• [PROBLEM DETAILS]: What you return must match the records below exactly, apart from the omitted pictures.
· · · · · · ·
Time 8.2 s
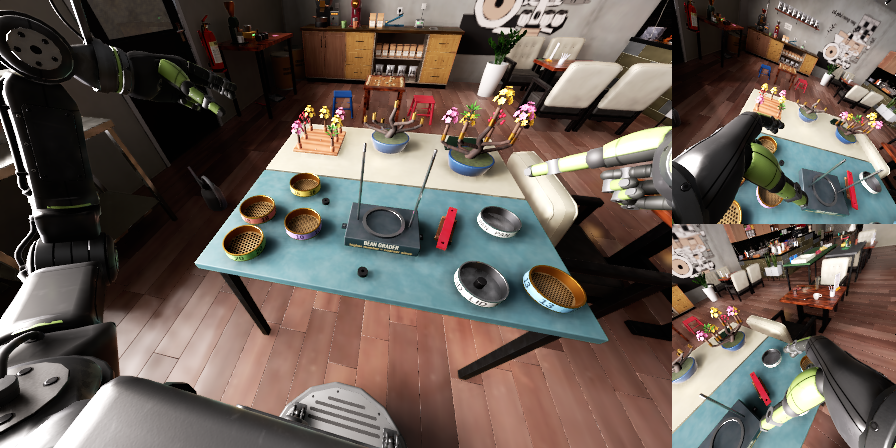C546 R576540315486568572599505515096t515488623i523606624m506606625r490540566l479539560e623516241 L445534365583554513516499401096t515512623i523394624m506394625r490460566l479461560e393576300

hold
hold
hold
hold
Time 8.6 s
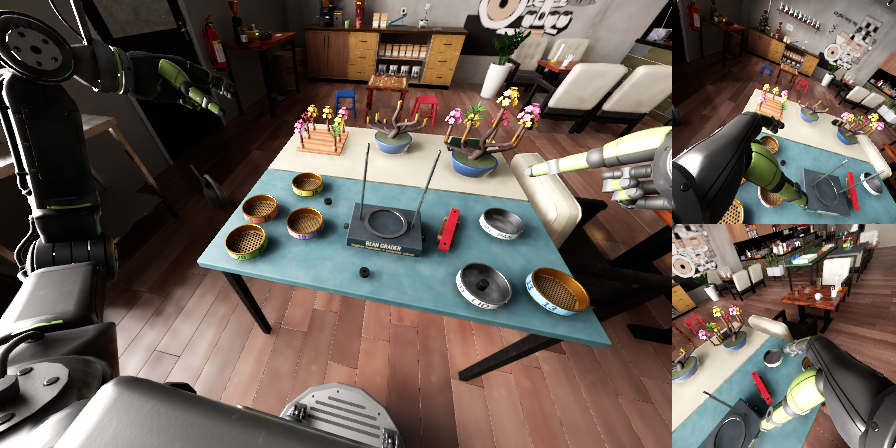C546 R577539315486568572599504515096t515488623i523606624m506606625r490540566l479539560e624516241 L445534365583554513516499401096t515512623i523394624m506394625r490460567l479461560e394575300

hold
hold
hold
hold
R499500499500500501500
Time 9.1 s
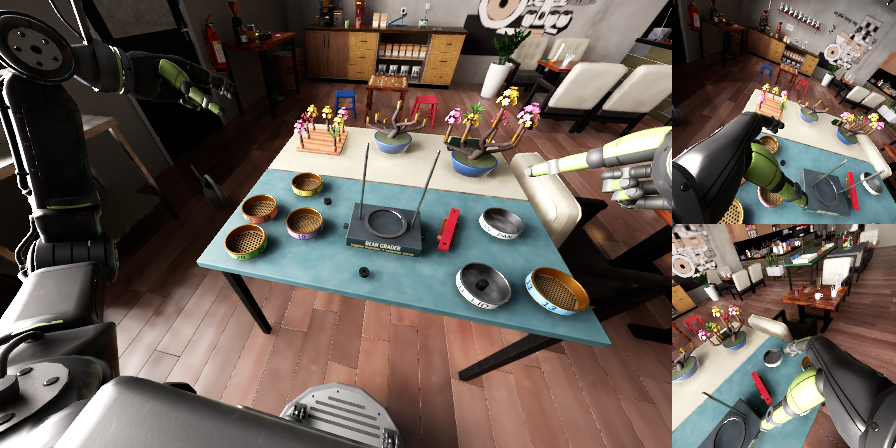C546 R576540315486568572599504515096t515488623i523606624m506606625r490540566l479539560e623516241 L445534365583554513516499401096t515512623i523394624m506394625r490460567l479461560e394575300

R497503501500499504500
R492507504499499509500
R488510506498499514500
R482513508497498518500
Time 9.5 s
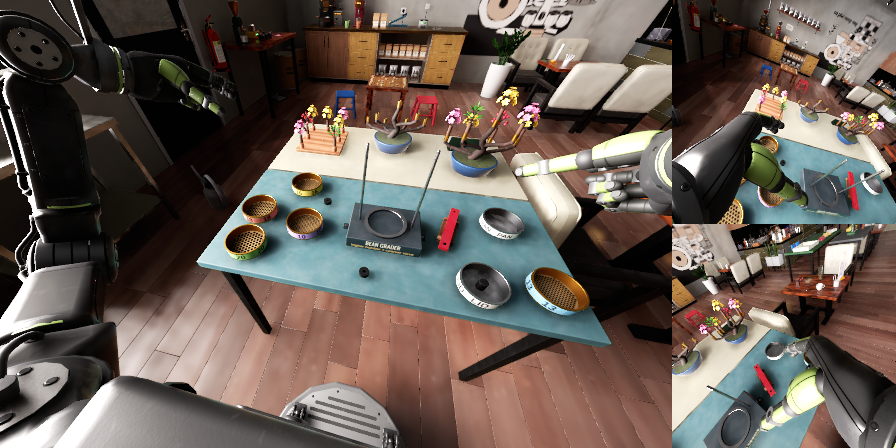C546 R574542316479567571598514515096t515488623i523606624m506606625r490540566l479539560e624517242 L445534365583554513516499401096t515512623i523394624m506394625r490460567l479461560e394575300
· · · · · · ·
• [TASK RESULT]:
Time 8.2 s
C546 R576540315486568572599505515096t515488623i523606624m506606625r490540566l479539560e623516241 L445534365583554513516499401096t515512623i523394624m506394625r490460566l479461560e393576300

hold
hold
hold
hold
Time 8.6 s
C546 R577539315486568572599504515096t515488623i523606624m506606625r490540566l479539560e624516241 L445534365583554513516499401096t515512623i523394624m506394625r490460567l479461560e394575300

hold
hold
hold
hold
R499500499500500501500
Time 9.1 s
C546 R576540315486568572599504515096t515488623i523606624m506606625r490540566l479539560e623516241 L445534365583554513516499401096t515512623i523394624m506394625r490460567l479461560e394575300

R497503501500499504500
R492507504499499509500
R488510506498499514500
R482513508497498518500
Time 9.5 s
C546 R574542316479567571598514515096t515488623i523606624m506606625r490540566l479539560e624517242 L445534365583554513516499401096t515512623i523394624m506394625r490460567l479461560e394575300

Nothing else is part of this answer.